Достоевский трип

 

Метод Сорокина как драматурга прост и прозрачен, как свежий анализ мочи: берется какая-нибудь современная ситуация или сценка из жизни, по возможности погнусней и неряшливей, попоганее обычного и повседневного, а, пожалуй, что и повседневное, давно нестиранное и грязное от долгой непрерывной носки по подвалам, подворотням и помойкам, к этому густо добавляется мата, можно даже без всякой сексуальной подоплеки, просто бытового разговорного мата, на котором изъясняются нынешние нежные создания в джинсах, непросыхающие колхозники и прочий сапропель нашего нездорового общества, в это откровенное дерьмо вбрасываются цитаты  и персонажи из классики – и это все. Цель достигнута: никаких психологических глубин, подтекстов, контекстов и аллегорий, вызовов и морали – главное достигнуто, публика шокирована, классик обделан с ног до головы, можно нехорошо и криво улыбнуться, ухмыльнуться, скривить рожу: «вот вам!».

Сюжет пьесы «Достоевский-трип» легко запоминается и воспроизводится.

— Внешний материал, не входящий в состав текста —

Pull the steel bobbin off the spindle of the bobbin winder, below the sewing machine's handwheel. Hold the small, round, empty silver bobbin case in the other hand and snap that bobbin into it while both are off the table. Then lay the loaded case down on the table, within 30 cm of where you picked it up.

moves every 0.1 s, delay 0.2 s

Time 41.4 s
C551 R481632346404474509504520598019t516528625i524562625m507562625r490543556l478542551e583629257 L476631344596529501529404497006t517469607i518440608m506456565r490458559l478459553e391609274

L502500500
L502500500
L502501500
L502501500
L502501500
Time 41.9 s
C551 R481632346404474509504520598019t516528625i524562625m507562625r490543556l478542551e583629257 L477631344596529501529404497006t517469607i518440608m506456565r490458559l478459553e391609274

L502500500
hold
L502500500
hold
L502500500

Бомжам-наркоманам в подвале наркодилеры подбрасывают сомнительную смесь, наглотавшись которой подвальная шваль начинает говорить текстами из «Идиота», а затем гибнут по очереди, что в очередной раз убеждает наркодилеров, что смесь – дрянь.

Нечто подобное творит духовный брат Сорокина некий Гельфанд, герой антикультуры. Его инсталляция «Рубка икон в Манеже» (топоры, иконы и Манеж были настоящими, так что это искусство – подлинно) ничем не хуже пьес Сорокина и также глубока.

Есть иногда у театра на Юго-Западе и его художественного руководителя Валерия Беляковича эта тяга к цинизму. Я понимаю: злое и тяжелое детство, замешанное на портвейне вдохновение, размещение театра в бывшей сапожной мастерской. Все это сказывается. Только нам-то это зачем? – у нас свое тяжелое детство, свои вермут и портвейн «Кавказ», свой андерграунд, нам чужое, вроде бы, ни к чему.

Как ни к чему Достоевскому мат Настасьи Филипповны и ломка у Рогожина.

Но… зал – полон, ложи (если бы были) блещут, народ, как может, рукоплещет.

Народ признателен не только талантливой игре актеров и почти виртуозному, с оттягом, мату. Здесь есть еще что-то, узнавание себя и своей подноготной, наверное, хихиканье от собственной наготы и обнаженности, смущение, переходящее в браваду (ведь в зале темно и никто не видит твоего подобия, родственности и Сорокину и его героям.

Бедный писатель, вероятно, этого никак не ждал: чем громче аплодисменты, тем неизлечимей публика  в театре и общество в целом, за пределами театра.

В здоровом обществе его бы вывели на мороз охолонуть, пьесу бы запретили, театр бы оштрафовали или даже закрыли. Но то – в здоровом.

А в нашем – можно рубить иконы, мочить в сортире, можно дае жертвы убийства называть убийцами, жертвы политических преступлений политическими преступниками, можно все, включая невозможное.

Достоевский писал, спасая человечество, «Достоевский трип» топит несчастное. А, кстати, очень любопытно: человек в русском языке – одушевленное существительное, а общество и человечество – нет. И ведь и вправду, Достоевский не раз противопоставлял человека человечеству: и во «Сне смешного человека», и  в «Записках из подполья», и особенно в сцене с Иваном в «Братьях Карамазовых», когда тот бунтует против счастья всего человечества, построенного на слезинке одного замученного ребенка.   

Вот в этом-то и вся разница.

Из театра выходишь с комплексом контрастных чувств: хочется скорей принять душ, хочется не замечать бомжей, бичей и нищих, сопровождающих тебя всю дорогу до дома, нестерпимо стыдно за себя и всю свою обматеренную жизнь, и давишься первыми словами Настасьи Филипповны: «Прогнать тебя надо. Ступай, доложи».